Zahlen, Wahlen, Feiern

02. Dezember 2017, 00:00

Winterzeit – Budgetzeit – Wahlzeit. In der Wintersession beraten die eidgenössischen Räte das Budget für das kommende Jahr und den Finanzplan für die nächsten Jahre. Dieses Jahr gestaltet sich die Sache im Nationalrat besonders lebhaft: Noch nie wurden über 80 Minderheitsanträge zum Budget eingereicht. Während 12 Stunden beugt sich der ­Nationalrat über diese Zahlen. Weitere Stunden werden folgen, um die Differenzen zum Ständerat auszuräumen. Spätestens am 15. Dezember 2017 muss das Budget stehen.

Ja, und da passieren eigen­artige Dinge: Im März 2016 habe ich einen Vorstoss eingereicht mit dem Anliegen, ausserordentliche Überschüsse beim Bund zur Hälfte der AHV zuzuleiten. Die Mehrheit – und insbesondere die SVP – wollte damals von diesem Anliegen nichts wissen.

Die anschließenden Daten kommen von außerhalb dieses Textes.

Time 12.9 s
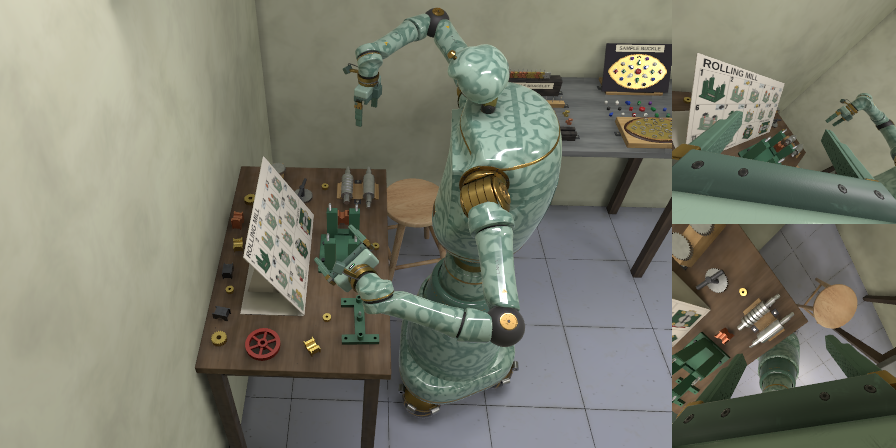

Und siehe da: In der laufenden Budgetdebatte hat der neue Fraktionschef der SVP selber einen Antrag gestellt, die überschüssigen 440 Millionen Franken, die aufgrund der Ablehnung der Altersvorsorge vom Volk nun resultieren, der AHV zuzuleiten. Der Nationalrat hat diesem Anliegen zugestimmt.

Das hat bei mir stille Freude und ein Lächeln auf den Stockzähnen ausgelöst. Eines habe ich festgestellt: Die Halbwertszeit von Meinungen bei den Parteien wird immer kürzer.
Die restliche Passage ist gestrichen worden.